If someone campaigns to change Denver’s laws through a ballot initiative in 2019, they might have a harder time.
A ballot initiative, as you probably know, is one of the reasons that strangers approach you in the street. If a group gets enough signatures, they can place a proposal on the city’s election ballots.
In November, Denver voters will decide whether to change the required number of signatures for these ballot initiatives. In some years, the new rules will make things tougher for campaigners, but in other years it will be easier.
The Denver City Council voted on Monday to let voters decide the matter — and the debate gets at some of the core questions of running a democracy in a ballot-happy state.
The change wouldn’t be a straightforward increase or decrease.
Instead, the math would change. (Please don’t leave.) Right now, the required number of signatures is 5 percent of the total number of votes in the last election for mayor. Under the proposal, that would change to 2 percent of the city’s number of active registered voters.
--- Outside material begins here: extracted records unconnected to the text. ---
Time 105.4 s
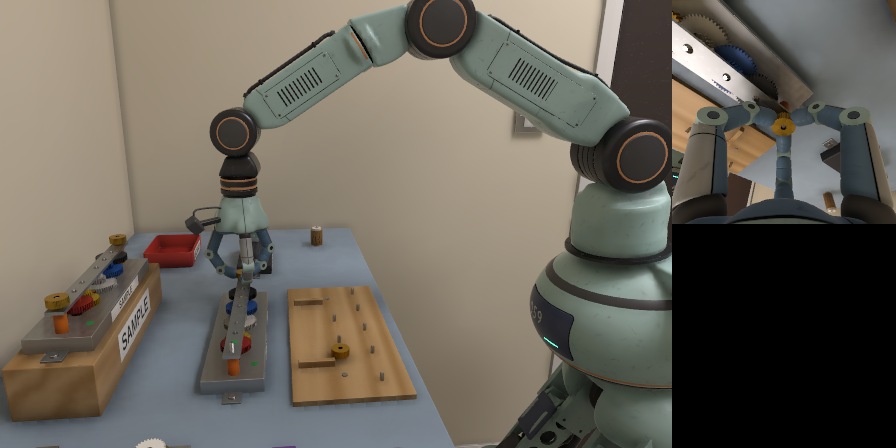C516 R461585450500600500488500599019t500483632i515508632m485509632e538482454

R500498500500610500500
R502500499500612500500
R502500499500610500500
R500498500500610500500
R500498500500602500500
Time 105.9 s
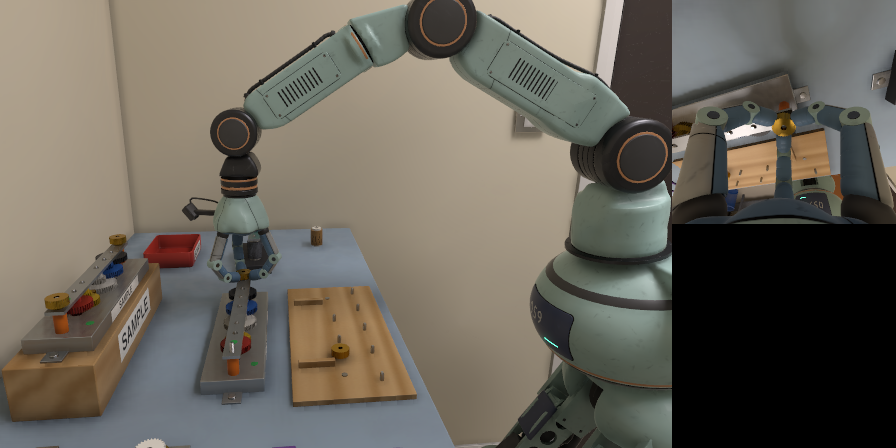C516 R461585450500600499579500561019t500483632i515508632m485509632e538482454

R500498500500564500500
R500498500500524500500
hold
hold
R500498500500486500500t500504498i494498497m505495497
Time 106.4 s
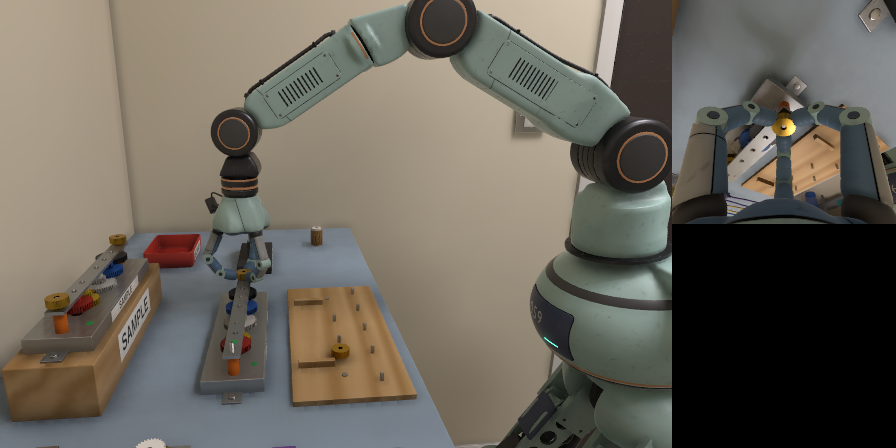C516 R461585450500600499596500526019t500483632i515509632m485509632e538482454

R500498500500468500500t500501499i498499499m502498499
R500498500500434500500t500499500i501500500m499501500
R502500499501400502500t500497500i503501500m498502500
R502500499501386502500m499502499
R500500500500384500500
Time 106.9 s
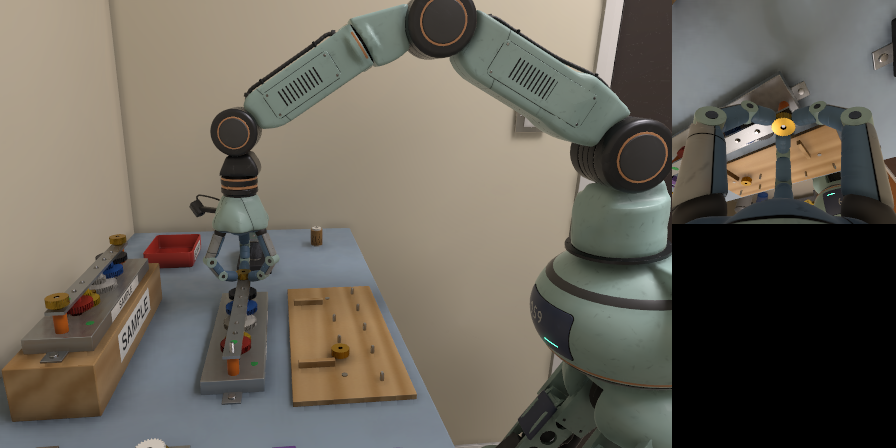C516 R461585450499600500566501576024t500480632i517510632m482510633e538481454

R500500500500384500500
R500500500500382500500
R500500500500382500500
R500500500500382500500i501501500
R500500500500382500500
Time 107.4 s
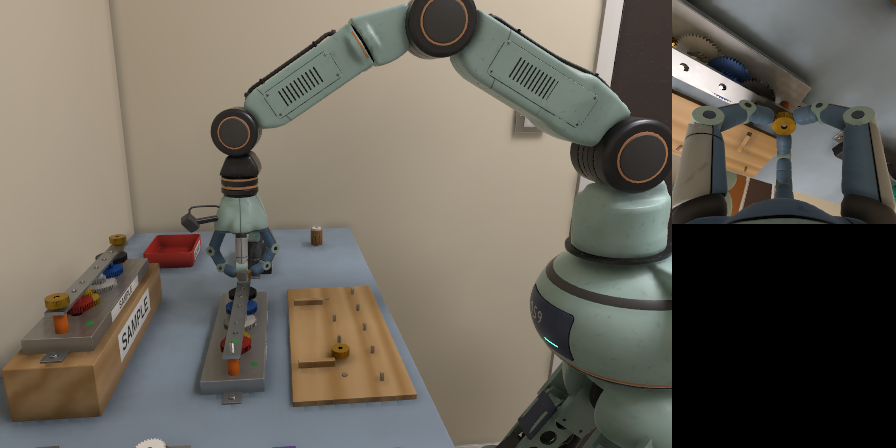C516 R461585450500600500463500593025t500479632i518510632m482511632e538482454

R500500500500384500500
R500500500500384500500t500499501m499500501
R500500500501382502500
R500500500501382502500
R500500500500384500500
The current system is pretty variable, since it depends on how many people cared about the most recent mayoral election. As a result, the requirement has swung up and down between about 4,000 and 6,000 signatures since 2003.
The new proposal would “stabilize” that number, according to Councilman Kevin Flynn. If you were to go back in time and implemented the rules in previous years, it would have raised the requirement in some years and lowered it in others.
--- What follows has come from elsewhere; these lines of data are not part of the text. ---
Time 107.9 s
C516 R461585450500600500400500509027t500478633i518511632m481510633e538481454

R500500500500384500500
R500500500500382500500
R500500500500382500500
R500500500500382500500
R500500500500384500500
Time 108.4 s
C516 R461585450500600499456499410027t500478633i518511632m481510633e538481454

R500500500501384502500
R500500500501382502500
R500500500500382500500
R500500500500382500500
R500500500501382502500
“It normalizes those numbers, it normalizes the atmosphere,” said Councilman Paul López. “It’s good government. It’s responsible government.”
For example, the contested mayor’s race in 2011 created a requirement of about 6,100 signatures. The proposed new rule would have required only 5,500.
However, the proposal would raise the requirement for the upcoming 2019 municipal election — from about 5,000 signatures to more than 8,000 signatures. That’s because Denver’s population is booming, while the most recent mayor’s race was relatively quiet.
With the change, Flynn said, campaigners wouldn’t “have to worry, ‘Is there a competitive mayor’s race?'”
But Councilwoman At-large Debbie Ortega asked whether the change was necessary. “Our process takes care of itself,” she said. “People find out how many signatures are going to be required.”
The council voted 12-1 to put the question on November ballots, with Ortega dissenting.
Some council members wanted to go further.
López wanted a higher requirement — 2.5 percent of registered voters, which would have represented an increase for all recent elections.
“Some of the feedback we got was this is just creating another barrier for democracy. It’s really not,” he said. Other cities have higher requirements, he said, like San Diego’s 10 percent of registered voters.
And he said that the ballot process could be used for harmful causes. He pointed to the “impound law,” an ordinance approved by voters in 2008 that required the police department to impound cars, which was designed in part to target undocumented immigrants.
“It normalized a racist practice,” said López, who successfully led the council to repeal the impound law in 2011.
“I don’t want to block anybody from being able to do this. I cut my teeth on this work. But as our city grows, we have to make sure that we have a responsible line.”
His push for a higher requirement was rejected in a 7-6 vote. Council members Kendra Black, Albus Brooks, Stacie Gilmore, Chris Herndon and Mary Beth Susman also supported López’s failed amendment.
What else is on the ballot?
As of today, eight local ballot initiatives have had their titles approved for petitioning for this November’s ballots in Denver. Only two have enough signatures so far to make the ballot: the Democracy for the People Initiative and the Denver College Affordability Fund Initiative.
The Democracy for the People measure would require the disclosure of independent spending in elections; ban corporations, labor unions and other groups from contributing directly to campaigns; lower contribution limits; and create a fund of public money for candidates who agree to raise lower amounts of money.
The college fund initiative would raise the sales and use tax by 0.08 percent — about a penny on a $10 purchase — to fund college and technical scholarships for Denver residents.
The council also has placed two items on the ballot: a sales tax for parks and the ballot initiative rule change.
Updated with more information on the current ballot measures.